Por Antonio Orlando Rodríguez
Fuente: El Nuevo Herald
Después de apreciar la versión de Divinas palabras presentada por la compañía sevillana Atalaya en el XXV Festival Internacional de Teatro Hispano de Miami, a uno no le sorprende que este grupo fuera galardonado en el 2008 con el Premio Nacional de Teatro de España. Un competente director, Ricardo Iniesta, y ocho actores que valen por ochenta, capaces de desdoblarse en un abrir y cerrar de ojos en el sinfín de personajes de la «tragicomedia de aldea» de Ramón del Valle-Inclán, cruzaron el Atlántico para dar un ejemplo de creatividad, elegancia y madurez artística.
La puesta en escena de Iniesta ilustra de maravillas cómo representar un clásico desde coordenadas contemporáneas. La fidelidad a la obra, parece decirnos Atalaya, no está reñida con la audacia expresiva, y así lo prueba su sobrecogedora recreación del universo grotesco y cruel –y, sin embargo, perturbadoramente lírico– del dramaturgo gallego.
Lejos de perder actualidad, esta historia de aldeanos viciosos, «mujerucas» chismosas y mendigos truhanes –publicada por primera vez en 1920– aún sorprende por la vigencia de su tratamiento de la avaricia, la lujuria y la miseria moral. San Clemente, la imaginaria aldea valleinclanesca, continúa siendo una «maqueta» del mundo, y las esperpénticas criaturas que deambulan por ella no difieren mucho de algunos personajes de carne y hueso que vemos a menudo. La falsa religiosidad, la manipulación de las masas populares y los tejemanejes de la lucha por el poder (en este caso, la posesión del «idiota» Laureano) son objeto de una crítica que no ha perdido ni mordacidad ni validez.

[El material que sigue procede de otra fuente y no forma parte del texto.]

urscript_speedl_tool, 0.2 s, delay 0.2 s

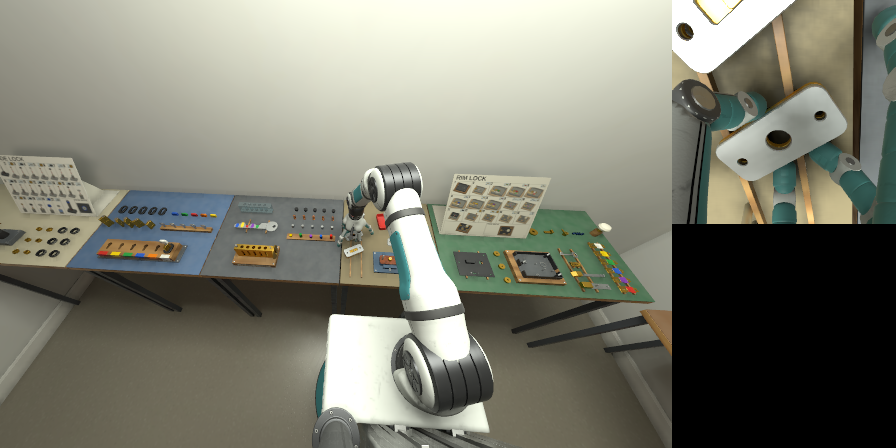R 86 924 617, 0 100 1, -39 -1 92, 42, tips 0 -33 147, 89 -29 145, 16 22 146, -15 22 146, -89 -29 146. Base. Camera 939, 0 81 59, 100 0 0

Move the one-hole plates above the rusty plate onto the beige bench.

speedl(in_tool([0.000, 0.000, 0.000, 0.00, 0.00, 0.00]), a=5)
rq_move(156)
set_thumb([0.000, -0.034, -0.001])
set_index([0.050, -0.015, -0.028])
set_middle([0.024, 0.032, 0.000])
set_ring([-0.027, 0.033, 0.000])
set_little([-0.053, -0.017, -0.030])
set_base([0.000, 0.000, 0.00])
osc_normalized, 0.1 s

Divinas palabras es un espectáculo redondo, que evidencia un esmerado proceso de decantación y ajuste de sus engranajes. Trepidante y pictórica, la puesta se sustenta en un trabajo actoral sin fisuras: durante hora y media, el magnífico elenco se entrega, en cuerpo y alma, al exigente juego teatral. Joaquín Gala impresiona con la autoridad y el magnetismo de su desalmado Séptimo Miau. Carmen Gallardo brinda una Mari-Gaila descarada, pragmática y muy vivaz. Raúl Vera dibuja con precisión al timorato y por momentos lascivo e incestuoso sacristán. Silvia Garzón va y viene cómodamente de la simpleza de la Simoniña al temple de Ludovina la Tabernera. La Tatula de Alba Mata, la Marica del Reino de Lidia Mauduit y el Miguelín el Padronés de Manuel Asensio parecen escapados de Los caprichos de Goya. Y –no menos sobresaliente por ser mencionada al final de la lista– María Sanz sale airosa del reto de interpretar al desvalido personaje que desata la mayoría de las pasiones en esta farsa expresionista. La palabra y la voz desempeñan un papel protagónico, pero realzadas por una coreografía acrobática, en la que el movimiento deviene poesía visual.

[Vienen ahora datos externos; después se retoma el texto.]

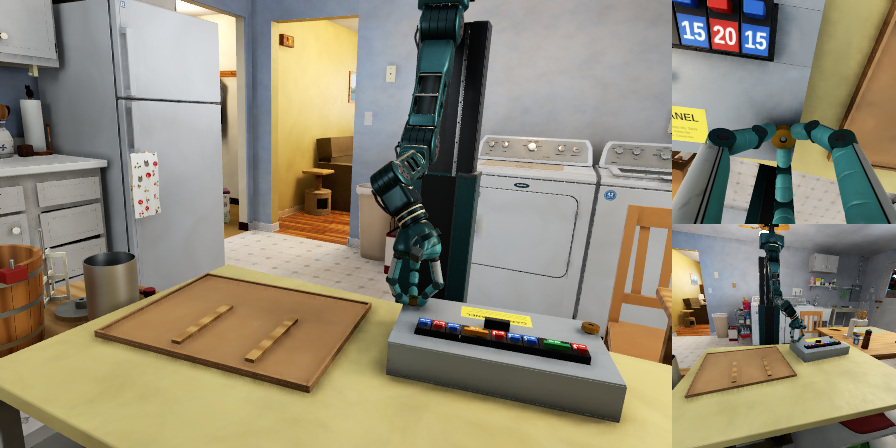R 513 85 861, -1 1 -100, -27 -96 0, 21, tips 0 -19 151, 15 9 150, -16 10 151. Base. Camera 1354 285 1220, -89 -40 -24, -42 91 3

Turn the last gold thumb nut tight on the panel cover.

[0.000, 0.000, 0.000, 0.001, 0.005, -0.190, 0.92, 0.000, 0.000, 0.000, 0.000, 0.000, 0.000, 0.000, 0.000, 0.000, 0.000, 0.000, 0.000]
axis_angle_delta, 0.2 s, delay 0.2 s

Los diseños de luces y de vestuario (un acierto los toscos y ruidosos zuecos) funcionan también como actantes del drama, al igual que la banda sonora de aires celtas del grupo La Musgaña, que parece empujar impetuosamente la acción. Pero el gran hallazgo plástico de estas Divinas palabras son los enormes, rústicos y expresivos carretes de madera que se transforman, por obra y gracia de la imaginación de Iniesta (y de la complicidad del público) en torre de iglesia, carretón, mesa de taberna, púlpito, silla de ruedas y todos los elementos escenográficos que precisa la trama.
Podría elogiarse, además, la adaptación que evita suprimir personajes, destacar la maestría con que el director resuelve las difíciles escenas corales y celebrar los preciosos instantes en que las acotaciones de Valle Inclán son dichas a viva voz. Pero, como no hay espacio para más piropos, las últimas líneas serán para decir que este montaje de Atalaya es una auténtica celebración de la magia del teatro y del poder de las palabras, sean estas divinas o terrenales.